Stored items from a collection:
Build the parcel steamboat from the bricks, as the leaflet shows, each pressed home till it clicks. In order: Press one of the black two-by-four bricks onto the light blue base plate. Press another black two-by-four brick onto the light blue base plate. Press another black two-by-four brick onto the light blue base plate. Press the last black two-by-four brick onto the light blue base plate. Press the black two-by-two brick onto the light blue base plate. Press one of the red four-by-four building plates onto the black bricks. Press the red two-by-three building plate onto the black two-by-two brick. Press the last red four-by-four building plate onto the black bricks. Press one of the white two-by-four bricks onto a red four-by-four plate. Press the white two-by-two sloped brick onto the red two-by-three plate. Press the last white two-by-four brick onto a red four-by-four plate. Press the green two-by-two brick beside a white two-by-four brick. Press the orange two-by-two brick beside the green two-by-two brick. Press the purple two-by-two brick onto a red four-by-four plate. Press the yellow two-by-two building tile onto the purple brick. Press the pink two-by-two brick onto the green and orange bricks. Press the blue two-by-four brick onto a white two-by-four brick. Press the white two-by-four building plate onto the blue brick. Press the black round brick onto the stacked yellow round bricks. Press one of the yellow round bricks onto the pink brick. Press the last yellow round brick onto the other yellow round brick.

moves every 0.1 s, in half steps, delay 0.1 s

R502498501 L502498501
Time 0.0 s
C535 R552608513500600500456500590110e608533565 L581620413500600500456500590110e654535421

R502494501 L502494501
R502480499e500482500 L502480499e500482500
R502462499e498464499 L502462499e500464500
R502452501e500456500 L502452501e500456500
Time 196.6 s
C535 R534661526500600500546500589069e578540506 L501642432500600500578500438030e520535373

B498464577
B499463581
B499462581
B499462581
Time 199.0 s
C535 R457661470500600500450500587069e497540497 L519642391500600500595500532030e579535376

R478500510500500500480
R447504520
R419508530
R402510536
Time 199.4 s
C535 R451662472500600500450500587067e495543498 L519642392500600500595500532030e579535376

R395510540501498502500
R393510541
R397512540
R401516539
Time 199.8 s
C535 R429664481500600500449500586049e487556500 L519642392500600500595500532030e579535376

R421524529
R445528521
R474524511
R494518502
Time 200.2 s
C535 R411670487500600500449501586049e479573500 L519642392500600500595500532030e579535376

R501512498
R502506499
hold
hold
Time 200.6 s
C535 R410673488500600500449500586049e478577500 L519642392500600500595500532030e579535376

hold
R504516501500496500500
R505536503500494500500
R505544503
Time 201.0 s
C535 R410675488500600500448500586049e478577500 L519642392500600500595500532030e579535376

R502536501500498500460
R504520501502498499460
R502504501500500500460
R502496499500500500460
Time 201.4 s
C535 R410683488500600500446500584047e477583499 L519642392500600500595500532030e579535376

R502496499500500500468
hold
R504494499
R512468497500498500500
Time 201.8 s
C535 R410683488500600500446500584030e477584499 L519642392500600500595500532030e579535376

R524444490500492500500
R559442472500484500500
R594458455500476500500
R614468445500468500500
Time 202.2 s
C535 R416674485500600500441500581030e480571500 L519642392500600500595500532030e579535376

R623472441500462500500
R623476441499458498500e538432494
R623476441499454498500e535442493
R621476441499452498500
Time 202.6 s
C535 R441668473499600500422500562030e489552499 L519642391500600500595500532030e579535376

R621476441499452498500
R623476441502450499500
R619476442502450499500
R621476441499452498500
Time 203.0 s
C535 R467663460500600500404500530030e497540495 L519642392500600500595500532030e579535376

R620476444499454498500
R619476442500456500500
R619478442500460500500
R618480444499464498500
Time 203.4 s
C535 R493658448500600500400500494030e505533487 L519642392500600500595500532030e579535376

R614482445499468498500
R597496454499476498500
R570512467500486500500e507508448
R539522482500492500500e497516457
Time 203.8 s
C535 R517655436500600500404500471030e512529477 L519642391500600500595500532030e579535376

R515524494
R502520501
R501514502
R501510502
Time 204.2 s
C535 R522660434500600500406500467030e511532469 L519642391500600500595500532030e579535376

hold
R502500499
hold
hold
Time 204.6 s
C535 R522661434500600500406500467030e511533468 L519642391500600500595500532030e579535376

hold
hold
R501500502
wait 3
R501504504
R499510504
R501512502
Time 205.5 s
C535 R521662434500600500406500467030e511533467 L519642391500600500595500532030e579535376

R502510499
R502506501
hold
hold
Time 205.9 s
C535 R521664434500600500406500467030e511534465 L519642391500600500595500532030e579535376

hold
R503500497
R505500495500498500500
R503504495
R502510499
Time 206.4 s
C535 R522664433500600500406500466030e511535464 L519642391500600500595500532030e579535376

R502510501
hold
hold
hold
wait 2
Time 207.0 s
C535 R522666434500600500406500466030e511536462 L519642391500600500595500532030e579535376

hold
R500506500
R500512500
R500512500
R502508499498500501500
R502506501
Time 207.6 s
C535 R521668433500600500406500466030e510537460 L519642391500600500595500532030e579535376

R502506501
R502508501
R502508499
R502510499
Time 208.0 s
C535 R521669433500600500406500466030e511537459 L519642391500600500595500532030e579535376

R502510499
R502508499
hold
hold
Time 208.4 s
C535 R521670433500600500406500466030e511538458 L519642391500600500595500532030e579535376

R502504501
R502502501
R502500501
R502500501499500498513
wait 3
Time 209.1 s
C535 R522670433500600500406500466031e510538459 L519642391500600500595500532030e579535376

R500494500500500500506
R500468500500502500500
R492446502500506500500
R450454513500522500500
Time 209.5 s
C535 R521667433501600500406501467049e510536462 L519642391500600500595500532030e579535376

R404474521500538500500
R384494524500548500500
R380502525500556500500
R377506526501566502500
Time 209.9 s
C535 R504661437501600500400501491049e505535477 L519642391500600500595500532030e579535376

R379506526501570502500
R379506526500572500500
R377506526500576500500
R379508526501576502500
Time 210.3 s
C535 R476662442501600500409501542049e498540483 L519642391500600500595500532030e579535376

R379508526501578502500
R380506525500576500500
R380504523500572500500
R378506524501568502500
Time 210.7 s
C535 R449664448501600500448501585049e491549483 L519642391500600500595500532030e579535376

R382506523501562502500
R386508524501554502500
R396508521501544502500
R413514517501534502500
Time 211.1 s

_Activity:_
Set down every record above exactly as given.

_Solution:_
Build the parcel steamboat from the bricks, as the leaflet shows, each pressed home till it clicks. In order: Press one of the black two-by-four bricks onto the light blue base plate. Press another black two-by-four brick onto the light blue base plate. Press another black two-by-four brick onto the light blue base plate. Press the last black two-by-four brick onto the light blue base plate. Press the black two-by-two brick onto the light blue base plate. Press one of the red four-by-four building plates onto the black bricks. Press the red two-by-three building plate onto the black two-by-two brick. Press the last red four-by-four building plate onto the black bricks. Press one of the white two-by-four bricks onto a red four-by-four plate. Press the white two-by-two sloped brick onto the red two-by-three plate. Press the last white two-by-four brick onto a red four-by-four plate. Press the green two-by-two brick beside a white two-by-four brick. Press the orange two-by-two brick beside the green two-by-two brick. Press the purple two-by-two brick onto a red four-by-four plate. Press the yellow two-by-two building tile onto the purple brick. Press the pink two-by-two brick onto the green and orange bricks. Press the blue two-by-four brick onto a white two-by-four brick. Press the white two-by-four building plate onto the blue brick. Press the black round brick onto the stacked yellow round bricks. Press one of the yellow round bricks onto the pink brick. Press the last yellow round brick onto the other yellow round brick.

moves every 0.1 s, in half steps, delay 0.1 s

R502498501 L502498501
Time 0.0 s
C535 R552608513500600500456500590110e608533565 L581620413500600500456500590110e654535421

R502494501 L502494501
R502480499e500482500 L502480499e500482500
R502462499e498464499 L502462499e500464500
R502452501e500456500 L502452501e500456500
Time 196.6 s
C535 R534661526500600500546500589069e578540506 L501642432500600500578500438030e520535373

B498464577
B499463581
B499462581
B499462581
Time 199.0 s
C535 R457661470500600500450500587069e497540497 L519642391500600500595500532030e579535376

R478500510500500500480
R447504520
R419508530
R402510536
Time 199.4 s
C535 R451662472500600500450500587067e495543498 L519642392500600500595500532030e579535376

R395510540501498502500
R393510541
R397512540
R401516539
Time 199.8 s
C535 R429664481500600500449500586049e487556500 L519642392500600500595500532030e579535376

R421524529
R445528521
R474524511
R494518502
Time 200.2 s
C535 R411670487500600500449501586049e479573500 L519642392500600500595500532030e579535376

R501512498
R502506499
hold
hold
Time 200.6 s
C535 R410673488500600500449500586049e478577500 L519642392500600500595500532030e579535376

hold
R504516501500496500500
R505536503500494500500
R505544503
Time 201.0 s
C535 R410675488500600500448500586049e478577500 L519642392500600500595500532030e579535376

R502536501500498500460
R504520501502498499460
R502504501500500500460
R502496499500500500460
Time 201.4 s
C535 R410683488500600500446500584047e477583499 L519642392500600500595500532030e579535376

R502496499500500500468
hold
R504494499
R512468497500498500500
Time 201.8 s
C535 R410683488500600500446500584030e477584499 L519642392500600500595500532030e579535376

R524444490500492500500
R559442472500484500500
R594458455500476500500
R614468445500468500500
Time 202.2 s
C535 R416674485500600500441500581030e480571500 L519642392500600500595500532030e579535376

R623472441500462500500
R623476441499458498500e538432494
R623476441499454498500e535442493
R621476441499452498500
Time 202.6 s
C535 R441668473499600500422500562030e489552499 L519642391500600500595500532030e579535376

R621476441499452498500
R623476441502450499500
R619476442502450499500
R621476441499452498500
Time 203.0 s
C535 R467663460500600500404500530030e497540495 L519642392500600500595500532030e579535376

R620476444499454498500
R619476442500456500500
R619478442500460500500
R618480444499464498500
Time 203.4 s
C535 R493658448500600500400500494030e505533487 L519642392500600500595500532030e579535376

R614482445499468498500
R597496454499476498500
R570512467500486500500e507508448
R539522482500492500500e497516457
Time 203.8 s
C535 R517655436500600500404500471030e512529477 L519642391500600500595500532030e579535376

R515524494
R502520501
R501514502
R501510502
Time 204.2 s
C535 R522660434500600500406500467030e511532469 L519642391500600500595500532030e579535376

hold
R502500499
hold
hold
Time 204.6 s
C535 R522661434500600500406500467030e511533468 L519642391500600500595500532030e579535376

hold
hold
R501500502
wait 3
R501504504
R499510504
R501512502
Time 205.5 s
C535 R521662434500600500406500467030e511533467 L519642391500600500595500532030e579535376

R502510499
R502506501
hold
hold
Time 205.9 s
C535 R521664434500600500406500467030e511534465 L519642391500600500595500532030e579535376

hold
R503500497
R505500495500498500500
R503504495
R502510499
Time 206.4 s
C535 R522664433500600500406500466030e511535464 L519642391500600500595500532030e579535376

R502510501
hold
hold
hold
wait 2
Time 207.0 s
C535 R522666434500600500406500466030e511536462 L519642391500600500595500532030e579535376

hold
R500506500
R500512500
R500512500
R502508499498500501500
R502506501
Time 207.6 s
C535 R521668433500600500406500466030e510537460 L519642391500600500595500532030e579535376

R502506501
R502508501
R502508499
R502510499
Time 208.0 s
C535 R521669433500600500406500466030e511537459 L519642391500600500595500532030e579535376

R502510499
R502508499
hold
hold
Time 208.4 s
C535 R521670433500600500406500466030e511538458 L519642391500600500595500532030e579535376

R502504501
R502502501
R502500501
R502500501499500498513
wait 3
Time 209.1 s
C535 R522670433500600500406500466031e510538459 L519642391500600500595500532030e579535376

R500494500500500500506
R500468500500502500500
R492446502500506500500
R450454513500522500500
Time 209.5 s
C535 R521667433501600500406501467049e510536462 L519642391500600500595500532030e579535376

R404474521500538500500
R384494524500548500500
R380502525500556500500
R377506526501566502500
Time 209.9 s
C535 R504661437501600500400501491049e505535477 L519642391500600500595500532030e579535376

R379506526501570502500
R379506526500572500500
R377506526500576500500
R379508526501576502500
Time 210.3 s
C535 R476662442501600500409501542049e498540483 L519642391500600500595500532030e579535376

R379508526501578502500
R380506525500576500500
R380504523500572500500
R378506524501568502500
Time 210.7 s
C535 R449664448501600500448501585049e491549483 L519642391500600500595500532030e579535376

R382506523501562502500
R386508524501554502500
R396508521501544502500
R413514517501534502500
Time 211.1 s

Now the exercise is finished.